Laetitia Gerossier 1 , Anaëlle Dubois 1 , Alexia Paturel 1 , Nadim Fares 1 , Damien Cohen 1 , Phillippe Merle 2 , Joel Lachuer 3 , Anne Wierinckx 3 , Pierre Saintigny 4 , Brigitte Bancel 5 , Janick Selves 6 , Anne Schnitzler 7 , Bérengère Ouine 8 , Aurélie Cartier 8 , Leanne de Koning 8 , Vincent Puard 8 , Ivan Bieche 7 , Hector Hernandez-Vargas 1 , Janet Hall 1 , Isabelle Chemin 9
Affiliations
Affiliations
1
Univ Lyon, Université Claude Bernard Lyon 1, INSERM, CNRS, Centre Léon Bérard, Centre De Recherche En Cancérologie De Lyon, Lyon, 69008, France.
2
Univ Lyon, Université Claude Bernard Lyon 1, INSERM, CNRS, Centre Léon Bérard, Centre De Recherche En Cancérologie De Lyon, Lyon, 69008, France; Department of Hepatology, Groupement Hospitalier Nord, Hospices Civils De Lyon, Lyon, 69000 France.
3
Univ Lyon, Université Claude Bernard Lyon 1, INSERM, CNRS, Centre Léon Bérard, Centre De Recherche En Cancérologie De Lyon, Lyon, 69008, France; ProfileXpert, SFR-Est, CNRS UMR-S3453, INSERM US7, Lyon Cedex 08, F-69373, France.
4
Univ Lyon, Université Claude Bernard Lyon 1, INSERM, CNRS, Centre Léon Bérard, Centre De Recherche En Cancérologie De Lyon, Lyon, 69008, France; Department of Medical Oncology, Centre Léon Bérard, Lyon, France.
5
Service d'Anatomopathologie, Groupement Hospitalier Est, Hospices Civils De Lyon, Lyon, 69000, France.
6
Anatomie Et Cytologie Pathologiques Pôle IUC Oncopole CHU Institut Universitaire Du Cancer De Toulouse - Oncopole, Toulouse, F- 31059, France.
7
Department of Genetics, Institut Curie, PSL Research University, Paris, F-75005, France.
8
Department of Translational Research, Institut Curie, PSL Research University, Paris, F-75005, France.
9
Univ Lyon, Université Claude Bernard Lyon 1, INSERM, CNRS, Centre Léon Bérard, Centre De Recherche En Cancérologie De Lyon, Lyon, 69008, France. Electronic address: [email protected].

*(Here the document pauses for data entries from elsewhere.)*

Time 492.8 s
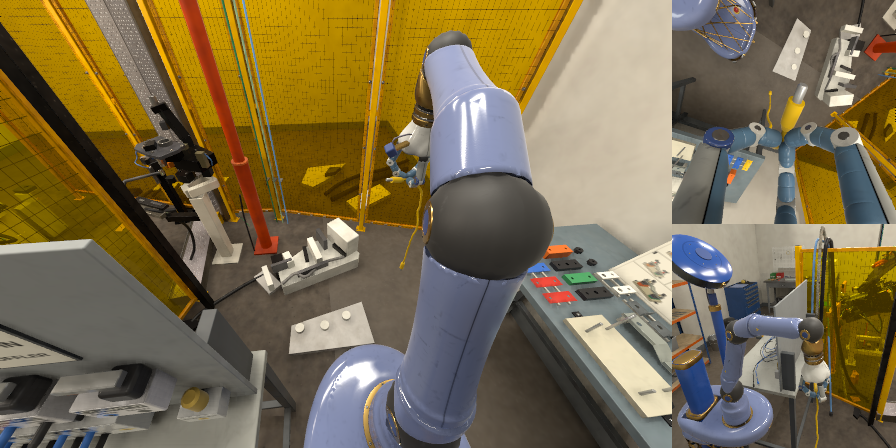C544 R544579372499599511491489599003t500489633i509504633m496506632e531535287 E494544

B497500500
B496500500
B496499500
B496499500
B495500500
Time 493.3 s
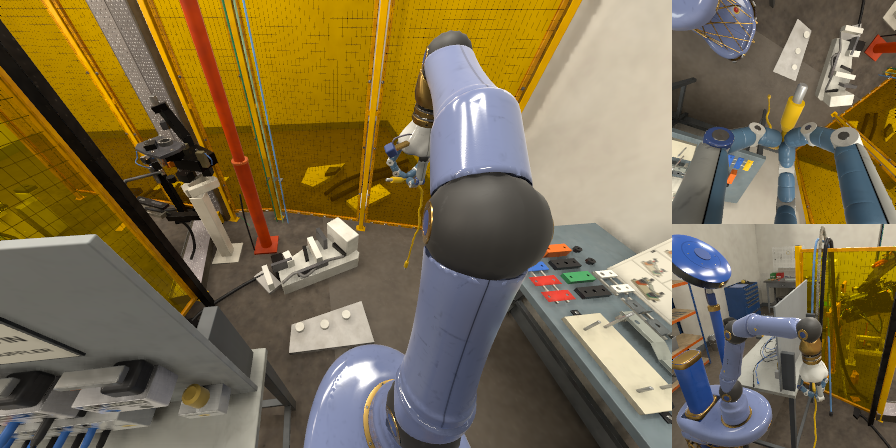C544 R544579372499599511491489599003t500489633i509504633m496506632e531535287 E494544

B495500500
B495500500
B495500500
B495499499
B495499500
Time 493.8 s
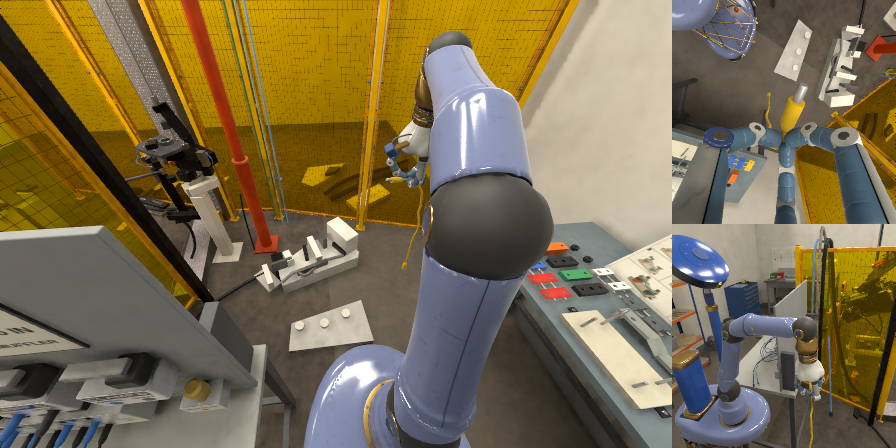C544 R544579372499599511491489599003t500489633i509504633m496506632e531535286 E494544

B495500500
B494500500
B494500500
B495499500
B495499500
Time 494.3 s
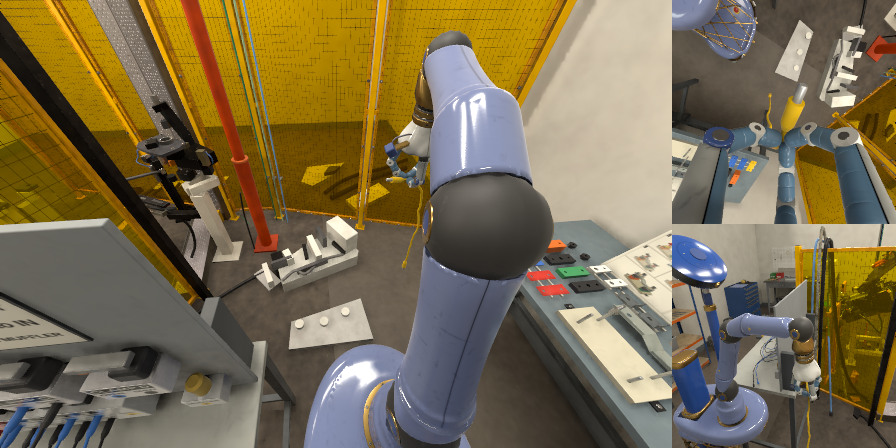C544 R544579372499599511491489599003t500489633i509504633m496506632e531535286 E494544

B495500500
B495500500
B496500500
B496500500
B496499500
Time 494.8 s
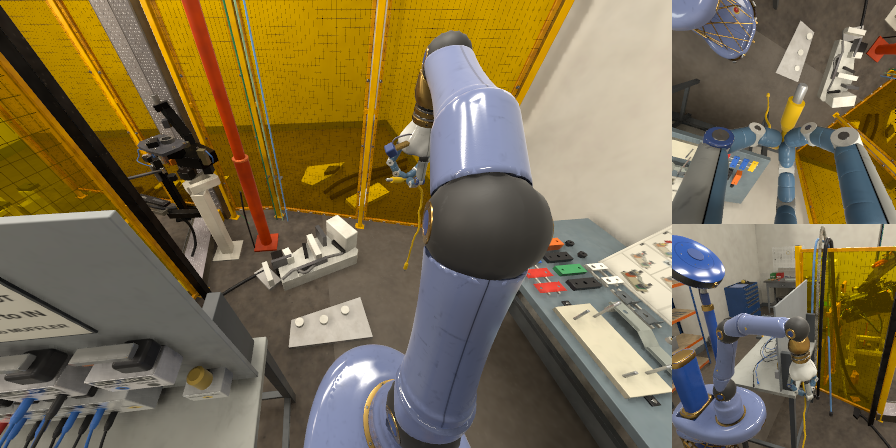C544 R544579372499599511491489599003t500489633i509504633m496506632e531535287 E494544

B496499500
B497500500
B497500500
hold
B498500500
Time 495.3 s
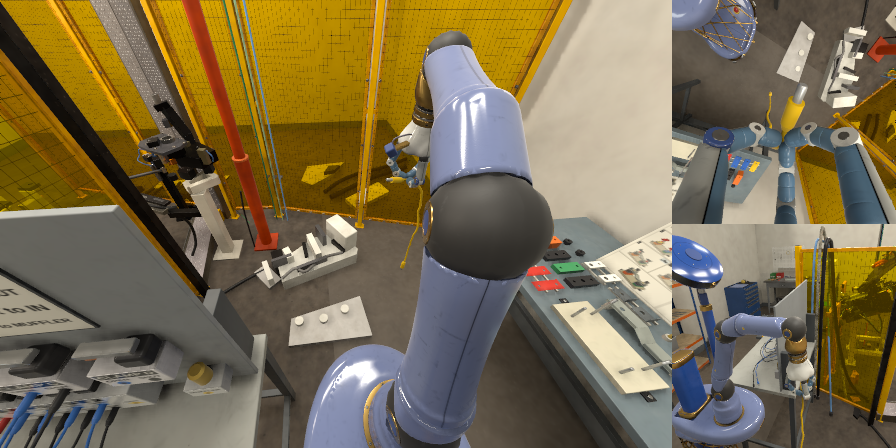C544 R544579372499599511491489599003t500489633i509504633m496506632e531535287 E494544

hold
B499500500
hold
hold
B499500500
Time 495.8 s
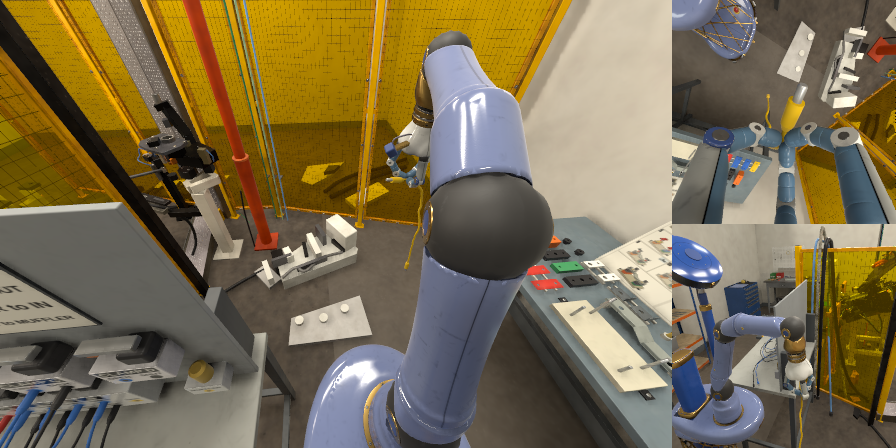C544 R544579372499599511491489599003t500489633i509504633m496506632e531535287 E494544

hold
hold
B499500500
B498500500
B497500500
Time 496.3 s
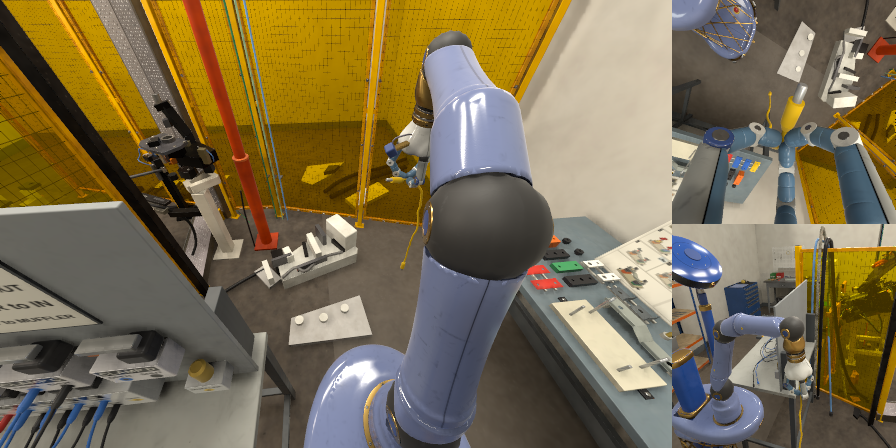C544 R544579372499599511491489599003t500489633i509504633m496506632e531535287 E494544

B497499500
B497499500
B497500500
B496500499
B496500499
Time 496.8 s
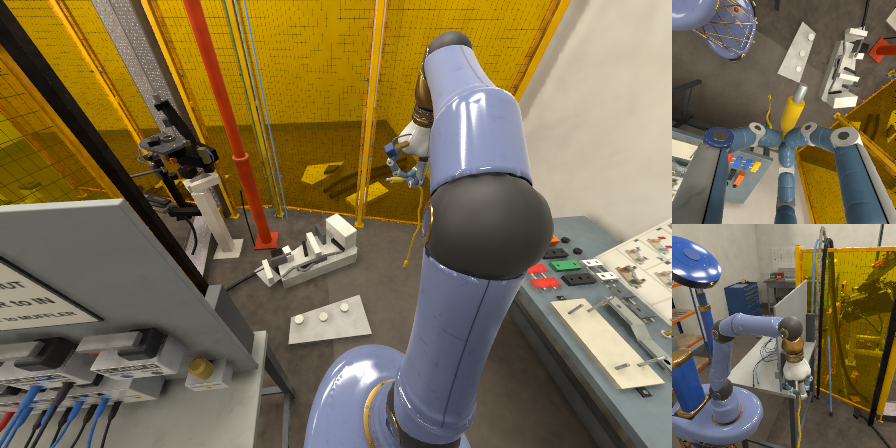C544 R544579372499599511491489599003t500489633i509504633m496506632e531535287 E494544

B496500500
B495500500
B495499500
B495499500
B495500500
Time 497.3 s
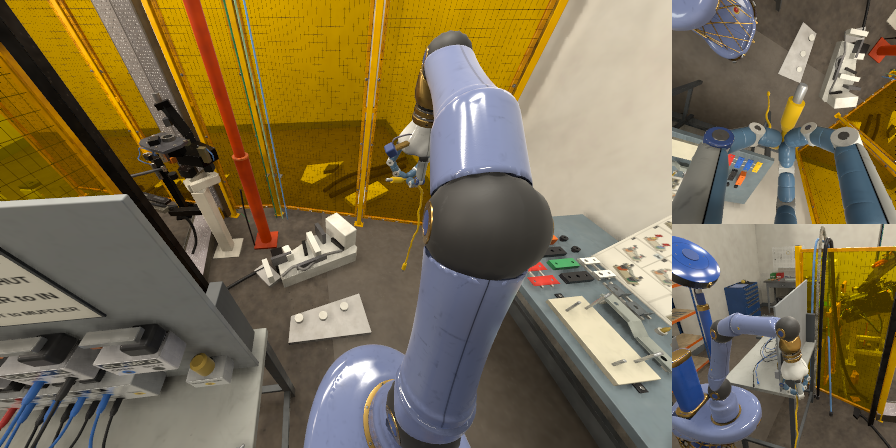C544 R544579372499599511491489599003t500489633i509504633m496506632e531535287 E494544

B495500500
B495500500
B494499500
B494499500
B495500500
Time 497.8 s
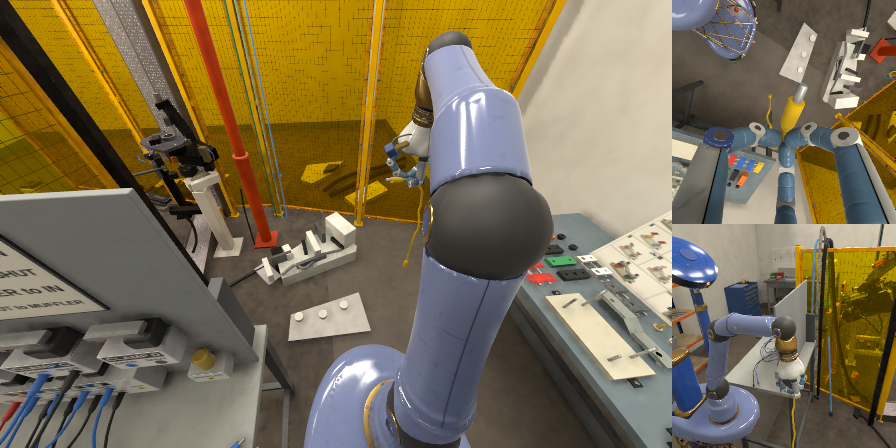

PMID: 33183998 DOI: 10.1016/j.clinre.2020.09.014
Abstract
Background: A promising avenue for cancer treatment is exacerbating the deregulation of the DNA repair machinery that would normally protect the genome. To address the applicability of poly(ADP-ribose) polymerase (PARP) inhibitors (PARPi) combined with radiotherapy for the treatment of hepatocellular carcinoma (HCC) two approaches were used: firstly, the in vitro sensitivity to the PARPi Veliparib and Talazoparib +/- radiation exposure was determined in liver cell lines and the impact of the HBV X protein (HBx) that deregulates cellular DNA damage repair via SMC5/6 degradation was investigated. Secondly, PARP expression profiles and DNA damage levels using the surrogate marker gammaH2AX were assessed in a panel of control liver vs HCC tissues.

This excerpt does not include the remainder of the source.